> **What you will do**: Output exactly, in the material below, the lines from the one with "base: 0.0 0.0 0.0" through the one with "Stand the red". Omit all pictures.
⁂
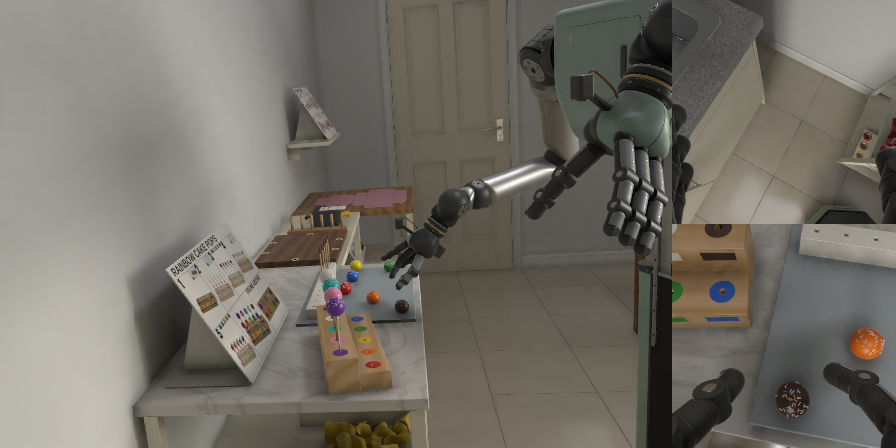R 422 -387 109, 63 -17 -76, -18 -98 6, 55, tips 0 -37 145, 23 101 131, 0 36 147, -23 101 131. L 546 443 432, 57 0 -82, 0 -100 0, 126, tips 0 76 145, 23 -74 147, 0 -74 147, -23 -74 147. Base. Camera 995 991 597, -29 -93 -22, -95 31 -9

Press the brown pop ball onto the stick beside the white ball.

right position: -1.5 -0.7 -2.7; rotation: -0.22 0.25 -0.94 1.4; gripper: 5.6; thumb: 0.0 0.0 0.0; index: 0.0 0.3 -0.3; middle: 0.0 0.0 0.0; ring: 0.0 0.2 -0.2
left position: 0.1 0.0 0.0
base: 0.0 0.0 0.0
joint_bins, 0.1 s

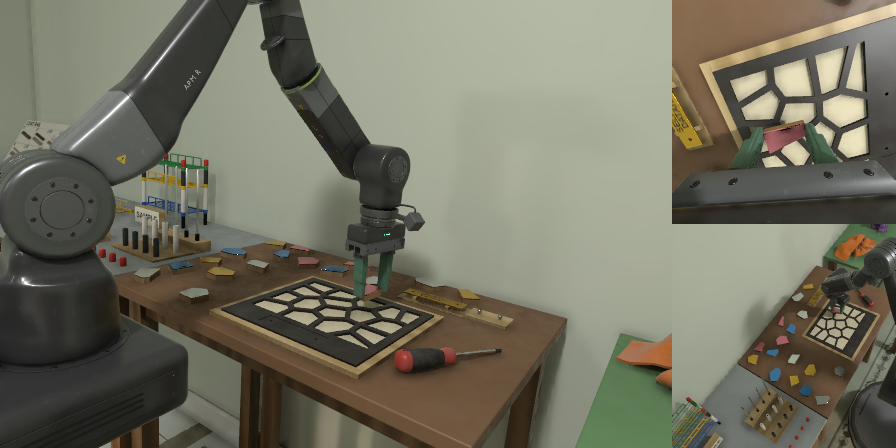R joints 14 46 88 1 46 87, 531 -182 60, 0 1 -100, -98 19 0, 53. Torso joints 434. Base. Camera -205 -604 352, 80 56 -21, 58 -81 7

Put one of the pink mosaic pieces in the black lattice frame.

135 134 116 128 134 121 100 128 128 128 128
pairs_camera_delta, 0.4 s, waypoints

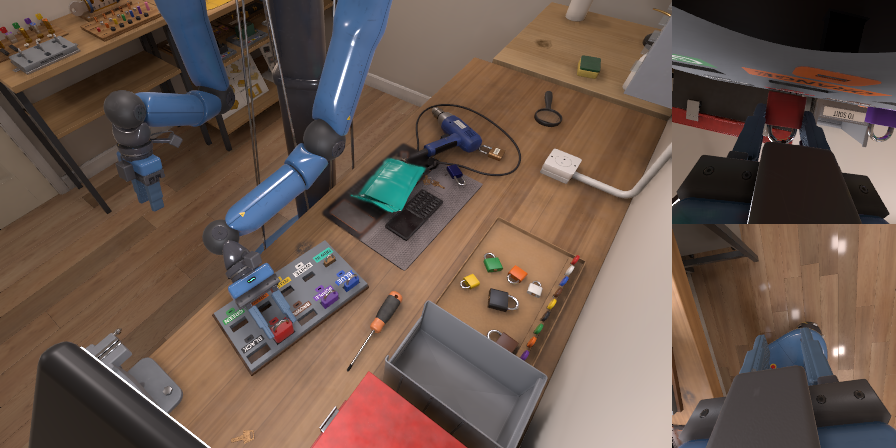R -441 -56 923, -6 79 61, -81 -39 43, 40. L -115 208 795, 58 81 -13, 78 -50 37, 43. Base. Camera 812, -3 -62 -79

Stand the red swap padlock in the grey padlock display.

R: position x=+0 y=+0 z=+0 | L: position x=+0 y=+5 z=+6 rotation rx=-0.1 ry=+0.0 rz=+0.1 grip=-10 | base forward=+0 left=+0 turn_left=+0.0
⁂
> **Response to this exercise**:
base: 0.0 0.0 0.0
joint_bins, 0.1 s

R joints 14 46 88 1 46 87, 531 -182 60, 0 1 -100, -98 19 0, 53. Torso joints 434. Base. Camera -205 -604 352, 80 56 -21, 58 -81 7

Put one of the pink mosaic pieces in the black lattice frame.

135 134 116 128 134 121 100 128 128 128 128
pairs_camera_delta, 0.4 s, waypoints

R -441 -56 923, -6 79 61, -81 -39 43, 40. L -115 208 795, 58 81 -13, 78 -50 37, 43. Base. Camera 812, -3 -62 -79

Stand the red swap padlock in the grey padlock display.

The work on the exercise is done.